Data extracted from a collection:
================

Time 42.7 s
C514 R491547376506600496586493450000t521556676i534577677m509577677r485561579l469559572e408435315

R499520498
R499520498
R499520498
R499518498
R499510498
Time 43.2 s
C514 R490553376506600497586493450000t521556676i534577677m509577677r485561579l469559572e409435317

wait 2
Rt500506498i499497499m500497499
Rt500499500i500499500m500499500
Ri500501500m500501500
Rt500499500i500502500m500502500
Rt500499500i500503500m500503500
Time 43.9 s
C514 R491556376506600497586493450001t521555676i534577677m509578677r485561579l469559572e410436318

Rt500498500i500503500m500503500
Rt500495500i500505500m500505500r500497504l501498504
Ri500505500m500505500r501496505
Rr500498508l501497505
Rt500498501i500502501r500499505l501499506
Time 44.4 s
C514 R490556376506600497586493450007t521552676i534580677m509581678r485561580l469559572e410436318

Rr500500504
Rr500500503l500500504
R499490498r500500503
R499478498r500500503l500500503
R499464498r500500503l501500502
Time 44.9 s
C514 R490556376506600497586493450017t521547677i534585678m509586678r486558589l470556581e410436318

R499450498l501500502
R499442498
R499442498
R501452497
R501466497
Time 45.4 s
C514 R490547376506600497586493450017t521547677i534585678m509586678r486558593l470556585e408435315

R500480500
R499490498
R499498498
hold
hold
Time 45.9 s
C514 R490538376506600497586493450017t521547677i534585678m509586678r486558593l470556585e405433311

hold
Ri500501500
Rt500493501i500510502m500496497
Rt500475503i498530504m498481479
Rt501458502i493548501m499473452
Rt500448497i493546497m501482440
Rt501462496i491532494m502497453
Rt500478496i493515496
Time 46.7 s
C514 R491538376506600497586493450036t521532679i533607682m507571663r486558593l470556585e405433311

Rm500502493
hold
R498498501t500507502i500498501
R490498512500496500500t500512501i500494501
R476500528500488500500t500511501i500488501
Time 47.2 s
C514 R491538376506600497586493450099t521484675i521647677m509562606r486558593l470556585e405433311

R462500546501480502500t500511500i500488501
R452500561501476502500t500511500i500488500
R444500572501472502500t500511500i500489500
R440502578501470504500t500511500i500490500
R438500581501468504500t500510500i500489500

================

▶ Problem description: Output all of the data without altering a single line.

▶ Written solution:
Time 42.7 s
C514 R491547376506600496586493450000t521556676i534577677m509577677r485561579l469559572e408435315

R499520498
R499520498
R499520498
R499518498
R499510498
Time 43.2 s
C514 R490553376506600497586493450000t521556676i534577677m509577677r485561579l469559572e409435317

wait 2
Rt500506498i499497499m500497499
Rt500499500i500499500m500499500
Ri500501500m500501500
Rt500499500i500502500m500502500
Rt500499500i500503500m500503500
Time 43.9 s
C514 R491556376506600497586493450001t521555676i534577677m509578677r485561579l469559572e410436318

Rt500498500i500503500m500503500
Rt500495500i500505500m500505500r500497504l501498504
Ri500505500m500505500r501496505
Rr500498508l501497505
Rt500498501i500502501r500499505l501499506
Time 44.4 s
C514 R490556376506600497586493450007t521552676i534580677m509581678r485561580l469559572e410436318

Rr500500504
Rr500500503l500500504
R499490498r500500503
R499478498r500500503l500500503
R499464498r500500503l501500502
Time 44.9 s
C514 R490556376506600497586493450017t521547677i534585678m509586678r486558589l470556581e410436318

R499450498l501500502
R499442498
R499442498
R501452497
R501466497
Time 45.4 s
C514 R490547376506600497586493450017t521547677i534585678m509586678r486558593l470556585e408435315

R500480500
R499490498
R499498498
hold
hold
Time 45.9 s
C514 R490538376506600497586493450017t521547677i534585678m509586678r486558593l470556585e405433311

hold
Ri500501500
Rt500493501i500510502m500496497
Rt500475503i498530504m498481479
Rt501458502i493548501m499473452
Rt500448497i493546497m501482440
Rt501462496i491532494m502497453
Rt500478496i493515496
Time 46.7 s
C514 R491538376506600497586493450036t521532679i533607682m507571663r486558593l470556585e405433311

Rm500502493
hold
R498498501t500507502i500498501
R490498512500496500500t500512501i500494501
R476500528500488500500t500511501i500488501
Time 47.2 s
C514 R491538376506600497586493450099t521484675i521647677m509562606r486558593l470556585e405433311

R462500546501480502500t500511500i500488501
R452500561501476502500t500511500i500488500
R444500572501472502500t500511500i500489500
R440502578501470504500t500511500i500490500
R438500581501468504500t500510500i500489500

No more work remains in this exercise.